Na obra Homo Sacer: o poder soberano e a vida nua, Agamben pontua o conceito do que é o Homo Sacer. Homem sacro é “aquele que o povo julgou por um delito; e não é lícito sacrificá-lo, mas quem o mata não será condenado por homicídio.”
Por Maciana Freitas e Souza, do Justificando
Desse modo, a vida do homo sacer está exposta à violência da morte dado uma política estrutural fundada numa exclusão da vida. A lei possui, assim, a estrutura da exceção.
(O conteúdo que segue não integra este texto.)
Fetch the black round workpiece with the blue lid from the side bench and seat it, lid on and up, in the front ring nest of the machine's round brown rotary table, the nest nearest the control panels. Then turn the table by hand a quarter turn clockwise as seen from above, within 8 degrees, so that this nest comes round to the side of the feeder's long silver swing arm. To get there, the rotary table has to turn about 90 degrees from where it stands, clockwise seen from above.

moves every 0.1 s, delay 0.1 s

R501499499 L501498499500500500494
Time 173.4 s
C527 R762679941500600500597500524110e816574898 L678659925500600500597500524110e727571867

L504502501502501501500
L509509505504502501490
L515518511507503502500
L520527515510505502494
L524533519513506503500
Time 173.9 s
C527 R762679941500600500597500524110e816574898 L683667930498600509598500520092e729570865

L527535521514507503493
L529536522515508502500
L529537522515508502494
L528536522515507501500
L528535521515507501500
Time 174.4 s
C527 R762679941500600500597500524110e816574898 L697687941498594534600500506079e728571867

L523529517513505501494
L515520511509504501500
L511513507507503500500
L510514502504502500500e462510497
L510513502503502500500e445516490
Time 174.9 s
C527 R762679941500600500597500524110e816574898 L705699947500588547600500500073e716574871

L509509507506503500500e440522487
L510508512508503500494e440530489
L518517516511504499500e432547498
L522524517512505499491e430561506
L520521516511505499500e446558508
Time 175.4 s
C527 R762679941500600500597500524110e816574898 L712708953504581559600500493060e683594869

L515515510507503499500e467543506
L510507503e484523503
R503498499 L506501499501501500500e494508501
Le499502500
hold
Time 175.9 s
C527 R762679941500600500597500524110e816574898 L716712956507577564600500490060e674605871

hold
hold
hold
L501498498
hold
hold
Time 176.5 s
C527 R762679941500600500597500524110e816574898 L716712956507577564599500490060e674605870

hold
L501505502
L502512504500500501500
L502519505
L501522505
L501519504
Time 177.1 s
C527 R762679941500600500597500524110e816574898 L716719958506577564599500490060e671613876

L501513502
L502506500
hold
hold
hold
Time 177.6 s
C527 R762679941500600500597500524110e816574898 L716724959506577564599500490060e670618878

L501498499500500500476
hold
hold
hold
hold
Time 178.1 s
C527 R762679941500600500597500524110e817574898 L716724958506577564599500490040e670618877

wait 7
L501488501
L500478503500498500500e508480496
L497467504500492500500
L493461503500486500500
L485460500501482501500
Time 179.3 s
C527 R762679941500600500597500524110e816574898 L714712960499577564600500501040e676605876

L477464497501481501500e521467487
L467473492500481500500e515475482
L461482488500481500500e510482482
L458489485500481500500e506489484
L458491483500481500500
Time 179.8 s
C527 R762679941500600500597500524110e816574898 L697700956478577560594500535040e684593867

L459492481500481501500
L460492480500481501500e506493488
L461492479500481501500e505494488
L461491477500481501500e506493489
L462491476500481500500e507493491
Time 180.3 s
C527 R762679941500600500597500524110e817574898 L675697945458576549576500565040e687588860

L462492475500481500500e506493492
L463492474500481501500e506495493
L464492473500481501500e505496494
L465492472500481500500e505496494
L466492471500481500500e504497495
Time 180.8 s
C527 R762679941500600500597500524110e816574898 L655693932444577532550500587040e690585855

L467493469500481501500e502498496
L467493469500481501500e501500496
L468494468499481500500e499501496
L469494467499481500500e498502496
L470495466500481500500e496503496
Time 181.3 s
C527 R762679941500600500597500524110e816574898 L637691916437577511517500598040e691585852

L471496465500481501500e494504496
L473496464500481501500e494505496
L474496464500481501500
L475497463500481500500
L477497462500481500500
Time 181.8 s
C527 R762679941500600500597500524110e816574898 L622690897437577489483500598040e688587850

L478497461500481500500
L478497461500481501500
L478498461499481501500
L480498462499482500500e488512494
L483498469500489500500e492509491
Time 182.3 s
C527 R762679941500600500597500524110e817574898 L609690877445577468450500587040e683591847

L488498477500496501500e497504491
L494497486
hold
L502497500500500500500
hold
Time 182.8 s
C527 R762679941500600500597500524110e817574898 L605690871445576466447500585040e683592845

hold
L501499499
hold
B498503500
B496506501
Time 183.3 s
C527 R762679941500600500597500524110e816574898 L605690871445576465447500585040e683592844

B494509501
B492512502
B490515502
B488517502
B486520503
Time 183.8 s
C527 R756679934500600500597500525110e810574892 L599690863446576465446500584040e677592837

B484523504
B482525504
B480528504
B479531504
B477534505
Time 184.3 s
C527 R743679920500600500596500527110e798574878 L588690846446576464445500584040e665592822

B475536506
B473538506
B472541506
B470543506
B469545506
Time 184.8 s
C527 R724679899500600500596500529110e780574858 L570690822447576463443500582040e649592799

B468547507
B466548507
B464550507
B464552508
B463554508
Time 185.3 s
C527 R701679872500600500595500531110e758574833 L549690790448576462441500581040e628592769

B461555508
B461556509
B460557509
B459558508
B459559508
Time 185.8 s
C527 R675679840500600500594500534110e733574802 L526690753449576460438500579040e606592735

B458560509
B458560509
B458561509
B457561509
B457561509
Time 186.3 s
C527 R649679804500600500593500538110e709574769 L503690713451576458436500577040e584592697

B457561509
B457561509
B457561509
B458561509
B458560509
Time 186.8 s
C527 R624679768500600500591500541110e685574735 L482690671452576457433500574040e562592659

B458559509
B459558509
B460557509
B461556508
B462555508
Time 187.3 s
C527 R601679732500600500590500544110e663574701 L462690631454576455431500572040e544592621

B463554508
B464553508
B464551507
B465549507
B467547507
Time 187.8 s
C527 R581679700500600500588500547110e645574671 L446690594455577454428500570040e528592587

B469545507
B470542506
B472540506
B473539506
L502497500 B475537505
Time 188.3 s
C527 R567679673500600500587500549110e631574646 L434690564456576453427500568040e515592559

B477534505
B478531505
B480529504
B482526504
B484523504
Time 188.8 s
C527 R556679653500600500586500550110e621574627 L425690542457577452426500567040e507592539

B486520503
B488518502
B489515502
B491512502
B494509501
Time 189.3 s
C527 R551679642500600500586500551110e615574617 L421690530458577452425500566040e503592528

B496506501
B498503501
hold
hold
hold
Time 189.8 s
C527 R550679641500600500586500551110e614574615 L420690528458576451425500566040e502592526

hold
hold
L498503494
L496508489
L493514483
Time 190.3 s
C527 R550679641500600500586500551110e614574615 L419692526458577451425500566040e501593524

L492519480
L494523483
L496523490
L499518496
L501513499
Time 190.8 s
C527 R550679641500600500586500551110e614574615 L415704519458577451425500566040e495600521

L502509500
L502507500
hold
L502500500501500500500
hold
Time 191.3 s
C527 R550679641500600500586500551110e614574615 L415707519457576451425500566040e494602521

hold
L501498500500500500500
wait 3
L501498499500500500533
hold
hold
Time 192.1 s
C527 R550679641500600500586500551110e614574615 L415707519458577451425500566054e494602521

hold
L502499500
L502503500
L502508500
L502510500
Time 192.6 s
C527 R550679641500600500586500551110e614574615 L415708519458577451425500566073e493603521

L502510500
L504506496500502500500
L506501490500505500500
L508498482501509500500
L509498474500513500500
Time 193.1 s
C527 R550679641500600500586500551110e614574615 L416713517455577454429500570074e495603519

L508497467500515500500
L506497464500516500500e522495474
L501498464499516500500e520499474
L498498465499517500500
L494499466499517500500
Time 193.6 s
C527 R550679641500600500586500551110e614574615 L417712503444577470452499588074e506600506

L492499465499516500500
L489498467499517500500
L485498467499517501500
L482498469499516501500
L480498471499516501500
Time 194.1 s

O pensamento de Agamben relaciona-se à perspectiva da biopolítica, trabalhada nas obras de Foucault, na qual o poder se configura como direito de vida e de morte, e como esse direito é assimétrico.
Para compreendermos o sentido da exclusão política fundamental de que nos fala Agamben, o 13ª Anuário Brasileiro de Segurança Pública 2019[1], produzido pelo Fórum Brasileiro de Segurança Pública (FBSP) com auxílio do Instituto de Pesquisa Econômica Aplicada (IPEA), com base nos dados de 2018, constatou que houve uma queda de 10% no número de assassinatos no Brasil no último ano, contudo as agencias policiais são as que mais produzem mortes em suas intervenções. Nas palavras de Bueno:
No que tange à seletividade racial, o padrão de distribuição da letalidade policial aponta para a expressiva sobrerrepresentação de negros dentre as vítimas. Constituintes de cerca de 55% da população brasileira, os negros são 75,4% dos mortos pela polícia. Impossível negar o viés racial da violência no Brasil, a face mais evidente do racismo em nosso país.
O documento citado também evidencia que há um grupo específico que está mais vulnerável à violência: o jovem negro do sexo masculino. “99,3% das vítimas eram do sexo masculino, o que evidencia a sobrerrepresentação”. Quanto a faixa etária, pode ser visto “entre 20 e 24 anos é que se dá a maior parcela da vitimização por intervenções policiais, com 33,6% das vítimas neste estrato etário.”
O anuário apresenta outros números assustadores como: 11 a cada 100 mortes intencionais violentas são praticadas por forças policiais. Analisou-se também que 75,4% das vítimas são negros, um crescimento total de 19,6% em relação à 2017.
A partir disso, é possível dizer que a juventude negra periférica foi reduzida à condição de homo sacer, um ser matável. Quando lemos, portanto, esses dados podemos perceber que são muitos desafios para garantirmos os direitos sociais previstos constitucionalmente e que a organização do Estado reproduz em termos político-econômicos, mas, principalmente, em termos ideológico-culturais a lógica colonialista, contribuindo assim para as desigualdades e os fatores de perpetração da violência. Nas palavras de Agamben, “a política já havia se transformado, fazia tempo, em biopolítica, e no qual a aposta em jogo consistia então apenas em determinar qual forma de organização se revelaria mais eficaz para assegurar o cuidado, o controle e o usufruto da vida nua.”
O excesso de controle punitivo constitui-se como resposta conservadora dada pela política ocidental no enfrentamento às expressões da violência, e impõe desafios para a garantia de direitos possibilitado uma cultura de autoritarismo. É muito importante que haja um movimento contra o punitivismo que dialogue com o senso comum. O projeto neoliberal em curso atua conjuntamente com o processo de criminalização de condutas para sustentar o modelo desigual em que vivemos, com um controle social cada vez maior sobre determinados grupos sociais. Nesse processo, nas palavras de Agamben, no Estado de exceção [3] “A suspensão da norma não significa sua abolição e a zona de anomia por ela instaurada não é (ou, pelo menos, não pretende ser) destituída de relação com a ordem jurídica”.
Entendemos dessa forma, que é necessário medidas pra reduzir as mortes tanto de civis quanto de policiais, a polícia que mais mata também é a que mais morre, isso exige compreender que temos em curso um contexto amplo de extinção de políticas de proteção social e de fomento de condições dignas de vida na realidade brasileira. Diante desse cenário, na base de qualquer iniciativa democrática e transformadora é importante que a questão racial seja vista com seriedade para a criação de ações que possam construir respostas concretas no enfrentamento a violência.
Maciana Freitas e Souza é escritora e bacharela em Serviço social pela Universidade do Estado do Rio Grande do Norte (UERN).